I'm sure some secret agency has backups of that data.


not sure why the IT department wouldn't have a backup.


And I thought the tories were tech illiterates... they sure have improved!


No, just the odd HN user


NHS in England hit by 'cyber-attack' with ransomware demanding $300 in Bitcoin

Excuse us but we just found out that you're NHS. Please make it $300,000 or else.

Asking for just a little is a pretty good tactic, used by these guys, patent trolls and the mafia for protection money.


In the aftermath I wonder if we'll ever find out how the attack was enabled. As in, who opened the attachment. My hunch? An Executive high enough in Leadership who won't get fired. Will be interesting to see.


In a publically funded healthcare system, most employees are unionized, therefore no one will get fired for opening the attachment. And why should they? Unless it was a penis pill email, which I doubt, the employee probably wasn't intentionally trying to bring down the IT systems.


Then again (https://news.ycombinator.com/item?id=14312239) if you didn't patch your system immediately someone could email you an attachment that you never even looked at and have it compromise your system.

That was the nastyness of the earlier announced zero day. All the attacker needed was to have the file on your system when Microsoft's malware scanner ran.

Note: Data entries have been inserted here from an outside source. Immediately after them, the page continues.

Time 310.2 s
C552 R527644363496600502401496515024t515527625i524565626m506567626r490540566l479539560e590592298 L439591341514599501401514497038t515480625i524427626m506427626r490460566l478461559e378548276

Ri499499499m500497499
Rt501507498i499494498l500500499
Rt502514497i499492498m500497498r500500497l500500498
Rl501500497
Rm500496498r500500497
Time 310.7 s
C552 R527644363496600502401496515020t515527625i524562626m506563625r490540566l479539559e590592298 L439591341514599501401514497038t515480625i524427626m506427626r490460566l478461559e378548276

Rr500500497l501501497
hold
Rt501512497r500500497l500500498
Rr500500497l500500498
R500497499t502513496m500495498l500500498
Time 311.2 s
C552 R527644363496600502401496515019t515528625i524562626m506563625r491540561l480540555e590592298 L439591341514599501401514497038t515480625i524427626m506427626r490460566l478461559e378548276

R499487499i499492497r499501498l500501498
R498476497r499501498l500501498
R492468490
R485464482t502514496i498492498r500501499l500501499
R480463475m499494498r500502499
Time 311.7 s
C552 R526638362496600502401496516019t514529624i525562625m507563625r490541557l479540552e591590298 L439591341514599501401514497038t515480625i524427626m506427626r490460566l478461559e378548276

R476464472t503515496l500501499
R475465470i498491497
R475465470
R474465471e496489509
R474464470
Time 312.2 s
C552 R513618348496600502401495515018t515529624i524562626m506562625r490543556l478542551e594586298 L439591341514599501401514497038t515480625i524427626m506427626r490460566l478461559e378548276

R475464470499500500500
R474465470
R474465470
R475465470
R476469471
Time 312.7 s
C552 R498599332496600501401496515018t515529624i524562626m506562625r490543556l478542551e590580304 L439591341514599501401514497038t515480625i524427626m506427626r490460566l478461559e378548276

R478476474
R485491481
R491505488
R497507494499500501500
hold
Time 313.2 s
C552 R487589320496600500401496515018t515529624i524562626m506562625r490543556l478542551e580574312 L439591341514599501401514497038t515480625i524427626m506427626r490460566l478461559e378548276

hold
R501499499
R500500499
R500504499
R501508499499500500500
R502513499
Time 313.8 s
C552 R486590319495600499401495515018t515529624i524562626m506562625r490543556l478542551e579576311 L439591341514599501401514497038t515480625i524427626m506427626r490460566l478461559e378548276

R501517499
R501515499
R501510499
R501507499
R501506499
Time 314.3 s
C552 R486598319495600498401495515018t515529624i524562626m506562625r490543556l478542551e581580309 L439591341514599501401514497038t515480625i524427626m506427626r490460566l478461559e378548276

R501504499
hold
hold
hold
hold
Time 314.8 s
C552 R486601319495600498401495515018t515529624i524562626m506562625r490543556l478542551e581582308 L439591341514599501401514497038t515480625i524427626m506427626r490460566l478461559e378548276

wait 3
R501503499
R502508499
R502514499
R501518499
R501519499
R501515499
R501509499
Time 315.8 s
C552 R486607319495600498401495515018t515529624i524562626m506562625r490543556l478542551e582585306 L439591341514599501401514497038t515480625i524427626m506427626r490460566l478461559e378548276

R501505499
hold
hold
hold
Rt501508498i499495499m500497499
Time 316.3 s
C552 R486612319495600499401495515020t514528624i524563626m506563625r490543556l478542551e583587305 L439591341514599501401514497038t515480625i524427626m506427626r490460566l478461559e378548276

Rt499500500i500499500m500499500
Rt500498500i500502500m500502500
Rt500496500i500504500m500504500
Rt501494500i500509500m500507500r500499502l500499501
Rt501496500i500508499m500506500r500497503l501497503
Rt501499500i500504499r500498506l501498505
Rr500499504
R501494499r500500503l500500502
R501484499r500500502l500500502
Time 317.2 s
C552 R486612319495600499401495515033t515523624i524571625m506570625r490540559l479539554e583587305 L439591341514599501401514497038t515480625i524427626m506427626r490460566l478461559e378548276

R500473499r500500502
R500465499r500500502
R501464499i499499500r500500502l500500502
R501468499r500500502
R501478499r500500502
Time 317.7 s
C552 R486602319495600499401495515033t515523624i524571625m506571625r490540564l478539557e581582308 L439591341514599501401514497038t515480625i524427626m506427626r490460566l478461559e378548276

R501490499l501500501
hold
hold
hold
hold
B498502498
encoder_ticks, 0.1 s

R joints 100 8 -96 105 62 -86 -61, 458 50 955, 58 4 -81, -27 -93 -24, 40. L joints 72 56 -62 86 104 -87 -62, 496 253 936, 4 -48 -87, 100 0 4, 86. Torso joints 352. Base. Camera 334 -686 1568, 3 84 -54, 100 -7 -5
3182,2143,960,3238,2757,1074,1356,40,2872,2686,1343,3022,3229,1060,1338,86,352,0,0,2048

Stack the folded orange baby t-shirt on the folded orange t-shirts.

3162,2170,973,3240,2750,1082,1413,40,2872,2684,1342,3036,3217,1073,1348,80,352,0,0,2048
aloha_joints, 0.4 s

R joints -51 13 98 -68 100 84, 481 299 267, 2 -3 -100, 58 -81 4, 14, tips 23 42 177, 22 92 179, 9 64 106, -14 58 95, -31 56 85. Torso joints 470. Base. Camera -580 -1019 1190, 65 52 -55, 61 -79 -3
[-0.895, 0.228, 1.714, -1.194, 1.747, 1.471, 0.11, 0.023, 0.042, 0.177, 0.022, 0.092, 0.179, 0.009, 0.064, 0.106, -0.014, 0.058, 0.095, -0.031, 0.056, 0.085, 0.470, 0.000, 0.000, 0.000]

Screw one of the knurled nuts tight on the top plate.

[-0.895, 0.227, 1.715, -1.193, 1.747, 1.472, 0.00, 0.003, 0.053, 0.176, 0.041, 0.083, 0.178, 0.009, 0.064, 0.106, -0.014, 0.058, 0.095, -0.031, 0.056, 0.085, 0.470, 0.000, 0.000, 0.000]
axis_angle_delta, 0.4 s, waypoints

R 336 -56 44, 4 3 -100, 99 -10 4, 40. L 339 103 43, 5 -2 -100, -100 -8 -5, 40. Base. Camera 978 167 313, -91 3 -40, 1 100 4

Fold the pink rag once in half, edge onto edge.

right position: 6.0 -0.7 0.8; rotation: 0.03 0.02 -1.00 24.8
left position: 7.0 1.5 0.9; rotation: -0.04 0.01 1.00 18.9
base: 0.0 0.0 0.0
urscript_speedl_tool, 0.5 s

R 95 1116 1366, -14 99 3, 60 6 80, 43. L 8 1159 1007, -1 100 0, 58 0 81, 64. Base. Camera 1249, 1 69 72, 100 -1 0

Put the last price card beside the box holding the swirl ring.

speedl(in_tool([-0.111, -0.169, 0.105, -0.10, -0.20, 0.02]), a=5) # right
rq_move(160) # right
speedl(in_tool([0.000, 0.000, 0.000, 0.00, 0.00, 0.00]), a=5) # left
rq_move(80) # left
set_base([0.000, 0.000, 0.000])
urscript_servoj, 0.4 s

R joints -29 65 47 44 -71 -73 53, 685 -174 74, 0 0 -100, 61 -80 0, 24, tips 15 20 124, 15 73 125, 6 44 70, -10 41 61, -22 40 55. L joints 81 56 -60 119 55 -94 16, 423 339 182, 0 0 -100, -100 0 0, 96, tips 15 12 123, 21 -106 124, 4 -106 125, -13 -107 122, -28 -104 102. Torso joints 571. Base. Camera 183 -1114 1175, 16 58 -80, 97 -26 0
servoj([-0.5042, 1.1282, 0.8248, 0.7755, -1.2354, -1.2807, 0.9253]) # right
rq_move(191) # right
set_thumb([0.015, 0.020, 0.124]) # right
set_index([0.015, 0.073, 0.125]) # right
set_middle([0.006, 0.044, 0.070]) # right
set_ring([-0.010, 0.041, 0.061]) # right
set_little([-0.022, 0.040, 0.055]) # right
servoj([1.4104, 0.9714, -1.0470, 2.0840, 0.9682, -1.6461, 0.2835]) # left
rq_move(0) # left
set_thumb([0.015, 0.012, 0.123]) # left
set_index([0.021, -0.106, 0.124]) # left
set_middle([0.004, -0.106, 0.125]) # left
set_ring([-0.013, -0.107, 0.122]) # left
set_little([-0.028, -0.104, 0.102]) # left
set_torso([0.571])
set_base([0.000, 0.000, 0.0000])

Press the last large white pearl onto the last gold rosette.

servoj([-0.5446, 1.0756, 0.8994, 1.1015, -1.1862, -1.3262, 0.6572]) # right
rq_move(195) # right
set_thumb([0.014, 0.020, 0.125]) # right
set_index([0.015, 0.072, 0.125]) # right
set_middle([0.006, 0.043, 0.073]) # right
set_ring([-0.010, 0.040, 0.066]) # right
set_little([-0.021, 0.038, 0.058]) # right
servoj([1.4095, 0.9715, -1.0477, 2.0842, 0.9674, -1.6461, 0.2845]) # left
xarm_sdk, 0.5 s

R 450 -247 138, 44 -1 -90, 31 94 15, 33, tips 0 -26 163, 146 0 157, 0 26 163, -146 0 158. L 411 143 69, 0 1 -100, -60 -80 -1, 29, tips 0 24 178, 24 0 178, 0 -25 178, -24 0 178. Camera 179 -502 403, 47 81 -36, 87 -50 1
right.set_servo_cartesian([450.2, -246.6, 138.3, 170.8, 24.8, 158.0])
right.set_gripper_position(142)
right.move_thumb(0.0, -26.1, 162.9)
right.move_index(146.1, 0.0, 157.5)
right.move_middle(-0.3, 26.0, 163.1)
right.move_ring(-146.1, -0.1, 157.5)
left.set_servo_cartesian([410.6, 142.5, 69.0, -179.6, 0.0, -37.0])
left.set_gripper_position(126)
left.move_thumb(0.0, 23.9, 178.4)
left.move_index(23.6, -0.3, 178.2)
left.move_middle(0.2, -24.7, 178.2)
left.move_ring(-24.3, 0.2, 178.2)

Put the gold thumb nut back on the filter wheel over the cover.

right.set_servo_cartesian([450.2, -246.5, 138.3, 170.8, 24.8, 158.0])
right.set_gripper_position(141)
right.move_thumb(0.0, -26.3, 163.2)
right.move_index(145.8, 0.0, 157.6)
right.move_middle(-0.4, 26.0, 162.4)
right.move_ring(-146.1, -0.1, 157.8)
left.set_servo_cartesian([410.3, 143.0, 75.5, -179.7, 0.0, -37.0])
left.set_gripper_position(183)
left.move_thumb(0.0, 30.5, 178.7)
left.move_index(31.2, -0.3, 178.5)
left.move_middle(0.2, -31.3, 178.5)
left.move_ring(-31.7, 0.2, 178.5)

It would be a bit silly to fire people for opening attachments, regardless of their position in the organisation. Sure, people need to be vigilant and follow their organisations' security practices, but if people like me (with lots of technical experience) can almost get tricked then it seems rather disproportionate.

It really should be the case that IT infrastructure is resistant to these problems.


Have a look at the decision tree here:

http://www.suspension-nhs.org/Resources/Safety%20-%20IDT%20(...

In that tree (which is about harm to patients) the path to "consider suspension" is "were the actions as intended?" and "were adverse consequences intended?" (Did you harm the patient, did you mean to harm the patient?)

You get referral to the regulatory body (which may lead to suspension or dismissal) if someone took an unacceptable risk and there are no mitigating circumstances.

The point of NHS.Net email is that it is secure. A staff member should be able to open email without causing havoc.


Why would you fire someone for opening an attachment?


Cyber security is everyone's responsibility. In the US at least, hospitals and their staff are held responsible for the proper care and handling of patient health data. In my opinion a hospital administrator should definitely be held accountable for poor computer practices that led to patient data being compromised.


The rational response in such a system if you mess up is to not tell anybody, wait, and hope the problem gets bad enough that it's not obvious where it started.


Accountability after an event does little to prevent future events.

There's a lot of focus on human factors in the NHS, and that tends to avoid things like blame.


that's a good question, but it's totally independent of the expectation that if it was some low-level nobody who did it then their ass'd be fired.


Opening an attachment can't do anything more than you could do intentionally. If some low-level nobody really has the ability to bring down the NHS systems (no matter if it's done by accident or with malicious intent), then I can point to a long list of managers and security officers in NHS that definitely need to be fired for allowing a system where this is possible.


They probably wouldn't. I'm sure anybody who's been a sysadmin has seen this happen.


An organization's security shouldn't be solely focused on breach prevention and placing the blame on someone for clicking on an email. Given enough time, a motivated, sophisticated adversary _will_ get in. Rather, the focus should move to detection and response: knowing where you've been pwned and knowing what to do about it


Spanish CERT has announced it's a worm that's exploiting the EternalBlue NSA exploit (in SMB/Windows file sharing).